The classroom was already alive with noise when I walked in.

"Good morning, Yamauchi!"

"Good morning, Ike!"

The two fools greeted each other like children, loud enough for everyone to hear. Ike's grin was wide, Yamauchi's laugh hollow. It had been one week since the entrance ceremony, and they still hadn't learned to mask their desperation.

"Whew, man! I was looking forward to today so much that I barely slept last night!"

"Ah ha ha! This school is just the best! I can't believe that it's almost time for swimming! And when I say swimming, I mean girls. And when I say girls, I mean girls in school swimsuits!"

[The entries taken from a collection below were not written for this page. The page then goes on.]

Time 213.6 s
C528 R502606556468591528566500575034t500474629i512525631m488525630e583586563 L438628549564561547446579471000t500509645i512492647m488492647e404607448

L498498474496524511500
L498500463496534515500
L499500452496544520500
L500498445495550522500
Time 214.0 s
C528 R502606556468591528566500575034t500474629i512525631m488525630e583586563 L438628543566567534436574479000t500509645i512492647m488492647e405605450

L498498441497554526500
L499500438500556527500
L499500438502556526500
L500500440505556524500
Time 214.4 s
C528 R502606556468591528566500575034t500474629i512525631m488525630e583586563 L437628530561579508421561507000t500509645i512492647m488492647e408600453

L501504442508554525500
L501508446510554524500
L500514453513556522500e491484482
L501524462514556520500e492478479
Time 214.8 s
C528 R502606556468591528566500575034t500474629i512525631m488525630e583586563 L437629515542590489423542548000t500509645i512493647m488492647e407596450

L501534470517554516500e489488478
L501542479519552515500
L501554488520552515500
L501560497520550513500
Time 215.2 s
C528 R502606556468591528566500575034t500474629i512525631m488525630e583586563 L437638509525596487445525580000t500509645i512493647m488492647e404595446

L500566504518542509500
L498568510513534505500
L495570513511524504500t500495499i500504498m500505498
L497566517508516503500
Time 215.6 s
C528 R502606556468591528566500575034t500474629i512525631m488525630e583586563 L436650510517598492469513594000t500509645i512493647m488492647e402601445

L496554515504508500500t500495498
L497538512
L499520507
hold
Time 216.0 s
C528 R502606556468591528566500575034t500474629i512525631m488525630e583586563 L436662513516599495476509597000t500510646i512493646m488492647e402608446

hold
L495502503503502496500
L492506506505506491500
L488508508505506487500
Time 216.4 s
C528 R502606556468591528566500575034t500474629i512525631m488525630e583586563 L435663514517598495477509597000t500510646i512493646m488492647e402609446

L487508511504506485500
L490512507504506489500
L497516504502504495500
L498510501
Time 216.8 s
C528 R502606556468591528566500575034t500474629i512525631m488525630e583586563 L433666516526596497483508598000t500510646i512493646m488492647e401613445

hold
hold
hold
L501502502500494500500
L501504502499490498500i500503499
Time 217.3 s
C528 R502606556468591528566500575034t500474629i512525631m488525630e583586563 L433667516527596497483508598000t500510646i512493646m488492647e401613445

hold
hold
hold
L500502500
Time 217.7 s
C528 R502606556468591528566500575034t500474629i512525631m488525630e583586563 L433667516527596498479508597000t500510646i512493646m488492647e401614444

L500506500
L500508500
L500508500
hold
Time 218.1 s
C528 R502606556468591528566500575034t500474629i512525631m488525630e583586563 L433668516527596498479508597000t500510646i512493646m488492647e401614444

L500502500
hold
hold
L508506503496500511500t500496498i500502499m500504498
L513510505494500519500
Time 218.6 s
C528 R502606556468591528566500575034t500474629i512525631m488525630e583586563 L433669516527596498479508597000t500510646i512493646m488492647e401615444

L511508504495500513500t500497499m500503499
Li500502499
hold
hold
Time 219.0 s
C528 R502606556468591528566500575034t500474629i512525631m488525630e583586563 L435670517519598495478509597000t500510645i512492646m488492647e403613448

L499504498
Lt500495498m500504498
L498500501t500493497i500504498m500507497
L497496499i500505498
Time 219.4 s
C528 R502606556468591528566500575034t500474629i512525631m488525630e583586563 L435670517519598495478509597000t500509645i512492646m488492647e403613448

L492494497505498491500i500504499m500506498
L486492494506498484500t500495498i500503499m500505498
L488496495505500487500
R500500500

Their voices carried. The girls flinched, recoiling instinctively, but that only fed their amusement. Such simple creatures—boys who thought lust gave them power.

My eyes drifted toward Ayanokōji. Alone, quiet, watching them with that faint ache of envy in his eyes. He wanted to join, but hesitated, as always. That desire to belong was the only human thing about him.

"Hey, Professor! Come here for a sec!" Ike barked.

Sotomura waddled over, his nickname heavy on his back.

"Professor, can you record the girls wearing their swimsuits for us?"

Pathetic laughter followed. A plan to turn classmates into numbers, into trophies, into fuel for their fragile egos.

Ayanokōji finally spoke, soft, testing the waters. "Record? What are you planning?"

He didn't care about the girls, not really. What he cared about was entry. A chance to slip inside their circle. He was weighing his morality against his loneliness, and I knew which would win.

"Pathetic," Horikita's voice cut in, sharp and cold.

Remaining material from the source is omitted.